On a day of chaos and infamy in April 1961, Lynch would soon understand the consequences of his shooting. He had fired on his agency’s own planes, which were trying to protect the U.S.-led Cuban exiles invading the island from being slaughtered by Castro’s forces. “We couldn’t tell them from the Castro planes,” Lynch later explained.
The Bay of Pigs is one of America’s most infamous Cold War blunders, and it has been studied, debated, and dramatized endlessly ever since. Yet, for 50 years, details like Lynch’s story were hidden away in top-secret CIA files that were finally released this month and reviewed by NEWSWEEK.
The CIA’s official history of the Bay of Pigs operation is filled with dramatic and harrowing details that not only lay bare the strategic, logistical, and political problems that doomed the invasion, but also how the still-green President John F. Kennedy scrambled to keep the U.S. from entering into a full conflict with Cuba.

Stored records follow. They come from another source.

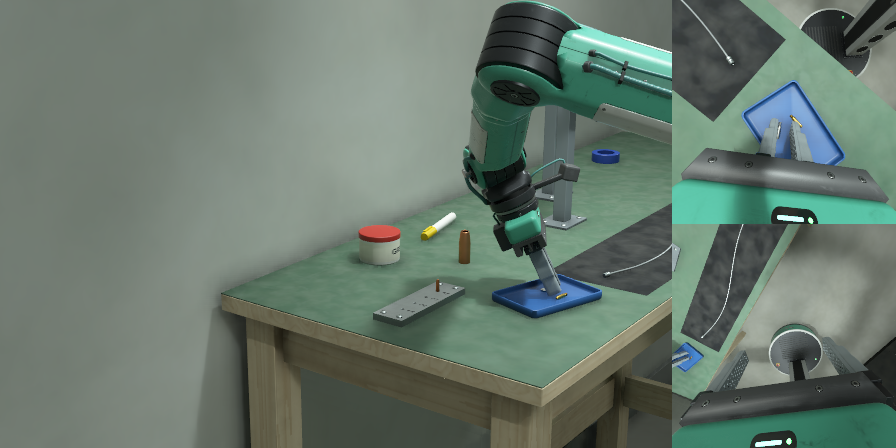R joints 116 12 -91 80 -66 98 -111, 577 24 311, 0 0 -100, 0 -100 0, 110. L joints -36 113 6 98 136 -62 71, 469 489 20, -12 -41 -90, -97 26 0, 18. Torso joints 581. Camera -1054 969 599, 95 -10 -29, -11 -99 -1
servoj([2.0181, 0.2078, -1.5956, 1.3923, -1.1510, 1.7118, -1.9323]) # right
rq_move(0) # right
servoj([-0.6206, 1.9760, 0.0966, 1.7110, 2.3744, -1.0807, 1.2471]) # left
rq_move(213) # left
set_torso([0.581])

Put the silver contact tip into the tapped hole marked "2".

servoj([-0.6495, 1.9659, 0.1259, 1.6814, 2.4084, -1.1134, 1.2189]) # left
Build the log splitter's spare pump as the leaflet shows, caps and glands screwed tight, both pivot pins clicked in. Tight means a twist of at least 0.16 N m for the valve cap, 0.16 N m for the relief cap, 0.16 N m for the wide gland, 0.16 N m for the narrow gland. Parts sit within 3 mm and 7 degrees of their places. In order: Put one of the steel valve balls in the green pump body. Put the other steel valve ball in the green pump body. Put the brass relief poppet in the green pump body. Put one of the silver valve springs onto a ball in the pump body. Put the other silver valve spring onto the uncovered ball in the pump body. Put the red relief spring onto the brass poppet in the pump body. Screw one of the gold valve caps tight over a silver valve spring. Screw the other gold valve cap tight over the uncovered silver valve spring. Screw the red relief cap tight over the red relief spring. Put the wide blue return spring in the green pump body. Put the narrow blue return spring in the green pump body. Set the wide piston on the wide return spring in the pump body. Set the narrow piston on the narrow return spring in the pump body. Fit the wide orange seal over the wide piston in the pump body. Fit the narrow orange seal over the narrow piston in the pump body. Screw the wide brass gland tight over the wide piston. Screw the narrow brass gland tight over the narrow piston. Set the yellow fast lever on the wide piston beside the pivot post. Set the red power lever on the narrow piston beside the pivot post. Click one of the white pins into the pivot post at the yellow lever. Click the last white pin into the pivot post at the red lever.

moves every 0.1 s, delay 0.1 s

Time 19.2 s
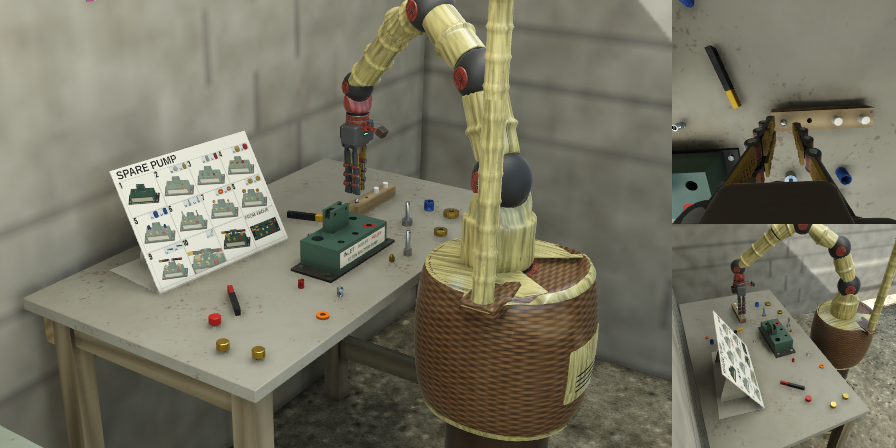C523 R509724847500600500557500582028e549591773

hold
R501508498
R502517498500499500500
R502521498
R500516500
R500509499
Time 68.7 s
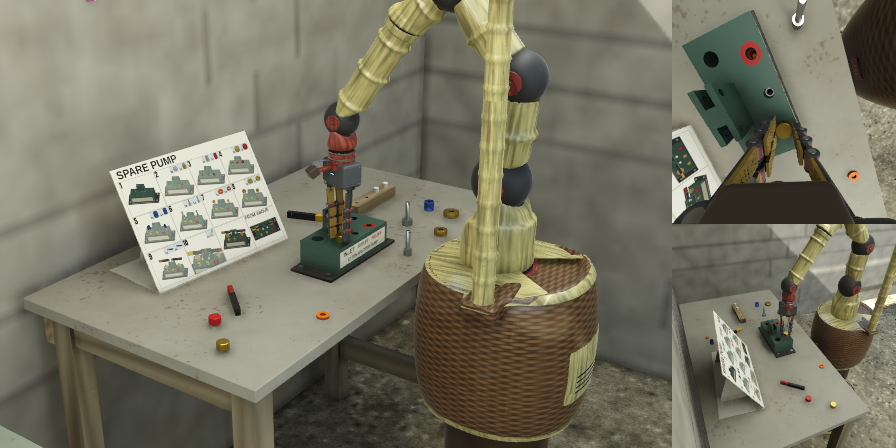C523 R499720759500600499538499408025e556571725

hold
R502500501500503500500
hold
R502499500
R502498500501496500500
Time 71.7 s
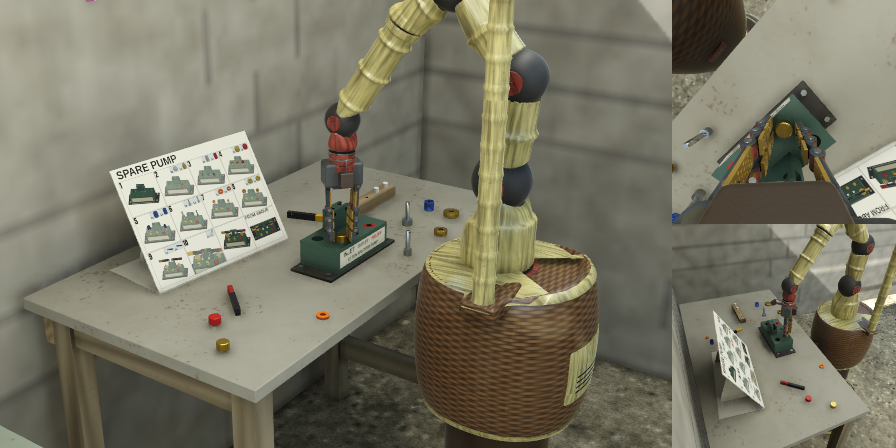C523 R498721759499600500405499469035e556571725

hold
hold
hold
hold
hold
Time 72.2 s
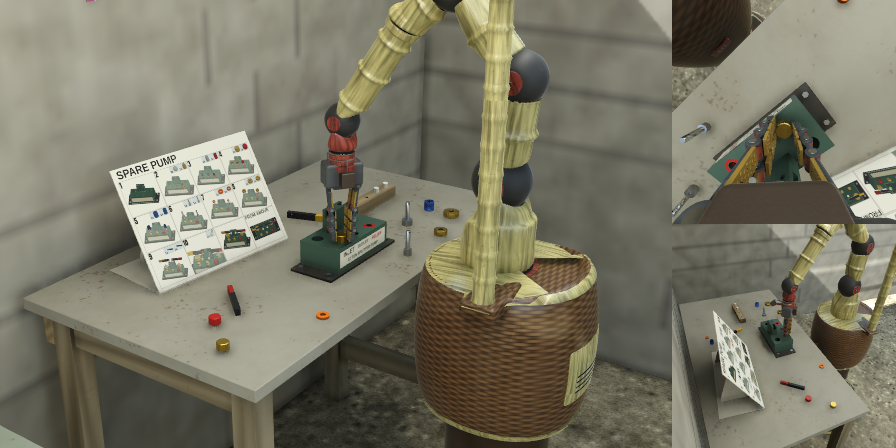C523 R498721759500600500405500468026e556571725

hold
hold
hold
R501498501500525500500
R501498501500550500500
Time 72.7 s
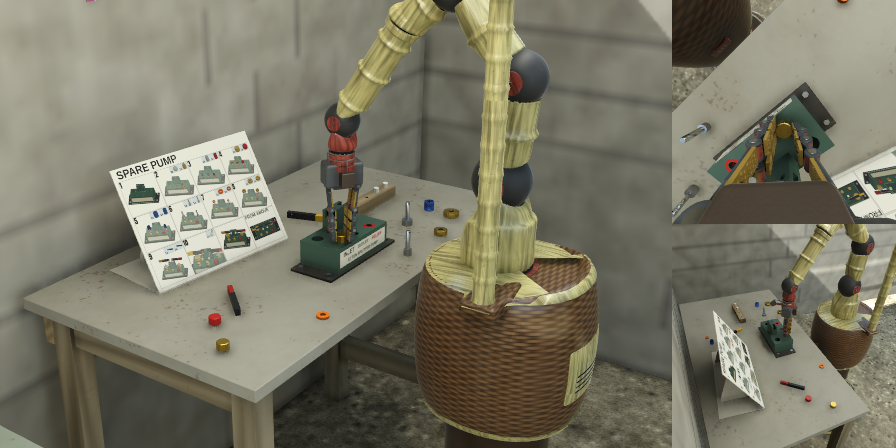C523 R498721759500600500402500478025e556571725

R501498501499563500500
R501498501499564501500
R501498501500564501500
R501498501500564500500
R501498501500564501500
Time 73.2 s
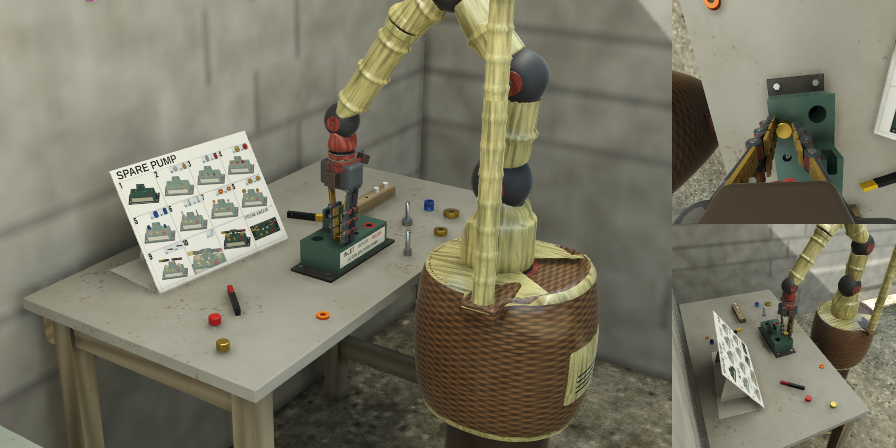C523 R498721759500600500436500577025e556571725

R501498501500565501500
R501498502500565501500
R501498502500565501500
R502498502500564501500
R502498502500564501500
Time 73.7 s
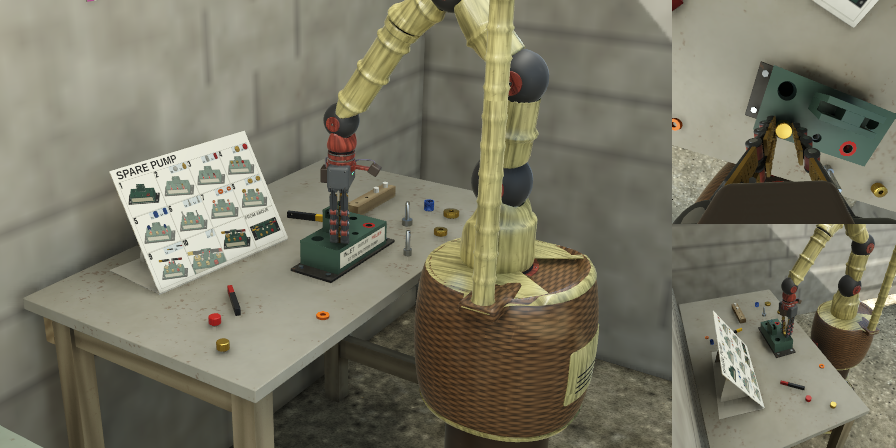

The disclosure is the handiwork of the dogged researcher Peter Kornbluh and his Washington-based National Security Archive. The right-to-know group used the Freedom of Information Act and lawsuits to force the CIA to release all its major documents on Kennedy’s failed efforts to overthrow Castro, who this month turned 85 and stands as a living reminder of America’s failure to repel communism on an island just 90 miles from Florida.
Written by then–CIA chief historian Jack Pfeiffer between 1974 and 1984, the five-volume history—the last volume of which remains classified—seeks to spread the blame beyond the agency to the State Department and White House, while confirming that the invasion was even more disastrously handled than previously known.